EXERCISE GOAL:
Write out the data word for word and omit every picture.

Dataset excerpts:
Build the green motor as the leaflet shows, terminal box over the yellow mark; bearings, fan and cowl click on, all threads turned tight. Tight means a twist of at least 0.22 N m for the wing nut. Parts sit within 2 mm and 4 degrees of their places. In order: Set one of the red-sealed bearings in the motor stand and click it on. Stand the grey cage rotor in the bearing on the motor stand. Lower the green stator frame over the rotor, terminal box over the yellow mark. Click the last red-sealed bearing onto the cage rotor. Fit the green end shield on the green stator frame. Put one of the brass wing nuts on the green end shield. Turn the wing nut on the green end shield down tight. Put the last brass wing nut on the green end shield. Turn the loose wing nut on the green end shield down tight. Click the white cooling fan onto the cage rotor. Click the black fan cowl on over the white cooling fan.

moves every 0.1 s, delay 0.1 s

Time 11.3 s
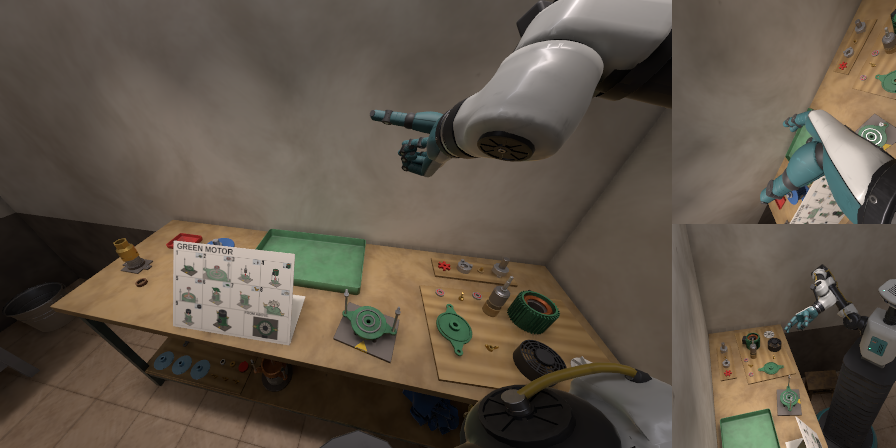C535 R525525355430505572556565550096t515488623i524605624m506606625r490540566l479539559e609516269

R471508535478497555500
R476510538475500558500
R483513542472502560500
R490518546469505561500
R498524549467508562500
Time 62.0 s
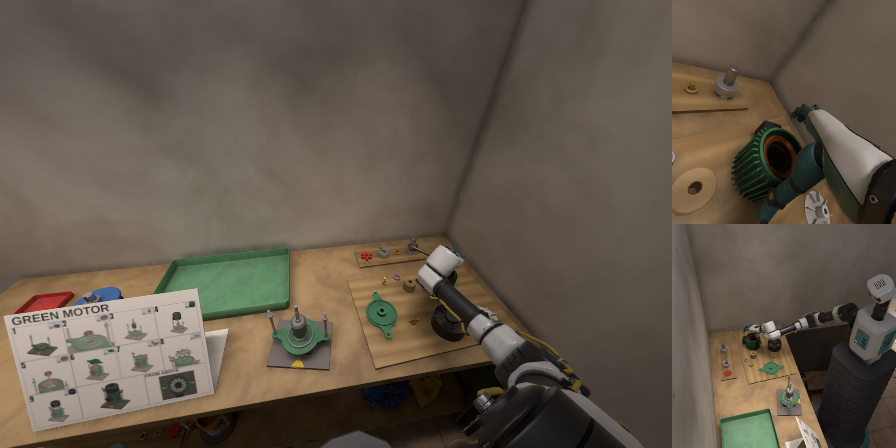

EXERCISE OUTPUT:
Build the green motor as the leaflet shows, terminal box over the yellow mark; bearings, fan and cowl click on, all threads turned tight. Tight means a twist of at least 0.22 N m for the wing nut. Parts sit within 2 mm and 4 degrees of their places. In order: Set one of the red-sealed bearings in the motor stand and click it on. Stand the grey cage rotor in the bearing on the motor stand. Lower the green stator frame over the rotor, terminal box over the yellow mark. Click the last red-sealed bearing onto the cage rotor. Fit the green end shield on the green stator frame. Put one of the brass wing nuts on the green end shield. Turn the wing nut on the green end shield down tight. Put the last brass wing nut on the green end shield. Turn the loose wing nut on the green end shield down tight. Click the white cooling fan onto the cage rotor. Click the black fan cowl on over the white cooling fan.

moves every 0.1 s, delay 0.1 s

Time 11.3 s
C535 R525525355430505572556565550096t515488623i524605624m506606625r490540566l479539559e609516269

R471508535478497555500
R476510538475500558500
R483513542472502560500
R490518546469505561500
R498524549467508562500
Time 62.0 s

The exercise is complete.